Drew wore this box around the house all day Saturday. He told me he was Drew Robot (complete with robot voice). Drew Robot has been an off and on inhabitant of our house for some time, but it’s the first time he had an outfit. I admit to only adding the eye and arm holes after a couple of hours. I wanted to see how long he’d walk around the house, blind and armless, bumping into walls and furniture. The second time I caught the lamp (my gorgeous, tacky, gypsy beaded lamp) right before it crashed to the floor I decided the eye hole was a good idea. There were a couple of cry worthy bumps – primarily because he’d put his robot box on my bed, and then crawl into it and try to move around. The cardboard would start to slip, and he’d careen out of control off the bed into the wall or the nightstand or whatever else was in his way. Not that it slowed him down one bit – just a kiss on the booboo, a mechanical “tank yew, mommy!”, and he was back in the box. After the eye and arm holes were taken care of and a strict No Robots On Mommy’s Bed policy was enacted, it was just good times for all. I did refuse to make robot boxes for Zachary or the dog. It just seemed best.

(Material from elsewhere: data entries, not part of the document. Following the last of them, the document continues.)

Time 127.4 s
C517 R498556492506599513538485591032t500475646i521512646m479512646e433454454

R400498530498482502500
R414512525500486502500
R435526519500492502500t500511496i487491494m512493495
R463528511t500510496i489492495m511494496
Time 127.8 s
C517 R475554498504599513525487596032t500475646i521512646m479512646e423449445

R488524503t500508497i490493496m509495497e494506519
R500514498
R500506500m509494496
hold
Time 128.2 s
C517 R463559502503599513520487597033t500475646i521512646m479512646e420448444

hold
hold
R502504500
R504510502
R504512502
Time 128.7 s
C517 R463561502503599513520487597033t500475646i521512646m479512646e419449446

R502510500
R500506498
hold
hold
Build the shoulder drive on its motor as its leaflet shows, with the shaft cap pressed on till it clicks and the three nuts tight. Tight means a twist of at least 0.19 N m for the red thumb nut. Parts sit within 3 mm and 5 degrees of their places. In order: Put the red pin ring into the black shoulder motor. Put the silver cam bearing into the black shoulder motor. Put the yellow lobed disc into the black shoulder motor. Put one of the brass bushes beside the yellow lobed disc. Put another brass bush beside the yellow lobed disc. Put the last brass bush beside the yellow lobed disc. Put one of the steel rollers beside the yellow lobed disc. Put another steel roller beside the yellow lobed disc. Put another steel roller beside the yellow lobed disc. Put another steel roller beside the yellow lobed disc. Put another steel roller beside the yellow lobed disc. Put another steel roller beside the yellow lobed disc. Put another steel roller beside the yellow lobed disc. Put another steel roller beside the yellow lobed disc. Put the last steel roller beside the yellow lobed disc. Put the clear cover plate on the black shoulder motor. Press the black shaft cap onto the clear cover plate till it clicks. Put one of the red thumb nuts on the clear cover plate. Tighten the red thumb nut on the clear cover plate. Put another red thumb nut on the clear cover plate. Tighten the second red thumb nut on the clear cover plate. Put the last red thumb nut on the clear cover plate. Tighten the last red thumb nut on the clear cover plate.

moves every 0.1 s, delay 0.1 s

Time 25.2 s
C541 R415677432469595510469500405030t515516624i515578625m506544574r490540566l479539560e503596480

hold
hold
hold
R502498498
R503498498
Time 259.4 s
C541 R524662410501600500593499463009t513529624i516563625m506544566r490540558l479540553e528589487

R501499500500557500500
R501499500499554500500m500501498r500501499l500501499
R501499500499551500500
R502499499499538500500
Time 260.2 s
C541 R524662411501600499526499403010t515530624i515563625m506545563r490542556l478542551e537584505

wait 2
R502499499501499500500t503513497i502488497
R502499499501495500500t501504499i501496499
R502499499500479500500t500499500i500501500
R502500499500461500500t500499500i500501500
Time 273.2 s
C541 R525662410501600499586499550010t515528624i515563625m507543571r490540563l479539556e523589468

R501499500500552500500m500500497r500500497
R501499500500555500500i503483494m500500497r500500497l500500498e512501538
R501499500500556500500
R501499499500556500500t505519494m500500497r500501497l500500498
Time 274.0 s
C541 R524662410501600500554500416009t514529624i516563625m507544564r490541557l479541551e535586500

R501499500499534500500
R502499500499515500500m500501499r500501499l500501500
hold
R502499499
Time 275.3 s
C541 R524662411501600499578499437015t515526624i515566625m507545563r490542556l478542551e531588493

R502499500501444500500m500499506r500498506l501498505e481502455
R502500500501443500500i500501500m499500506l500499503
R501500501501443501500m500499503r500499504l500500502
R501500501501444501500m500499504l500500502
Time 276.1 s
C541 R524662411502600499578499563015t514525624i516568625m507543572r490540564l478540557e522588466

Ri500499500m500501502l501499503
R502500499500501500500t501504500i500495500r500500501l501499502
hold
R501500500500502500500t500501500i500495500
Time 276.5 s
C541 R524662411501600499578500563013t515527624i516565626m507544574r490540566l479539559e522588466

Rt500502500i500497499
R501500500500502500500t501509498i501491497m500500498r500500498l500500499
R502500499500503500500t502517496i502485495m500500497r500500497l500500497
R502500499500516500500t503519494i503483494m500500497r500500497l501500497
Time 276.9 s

And I have started to think about Halloween. A smaller box (the head) stacked on a larger box (the body)? Covered in tin foil? Clothes dryer ductwork for arms and legs? Hello?!?!?!?

Monday, June 22, 2009

Where being a dork in high school finally pays off. Kind of. I think.

Last night Cliff arranged a get together for my friends at a local restaurant and arcade type place for my birthday. Dinner was fun, and I got a turtle ice cream cake. Not too shabby. Once we had kids (and certainly since we had two!) time spent with friends out of the house is in short supply, and I had a really great time catching up and eating hot food, without having to get up to refill a sippy cup or grab another fork or share my plate with anyone. Even though Cliff did steal my last bite of cheese stick.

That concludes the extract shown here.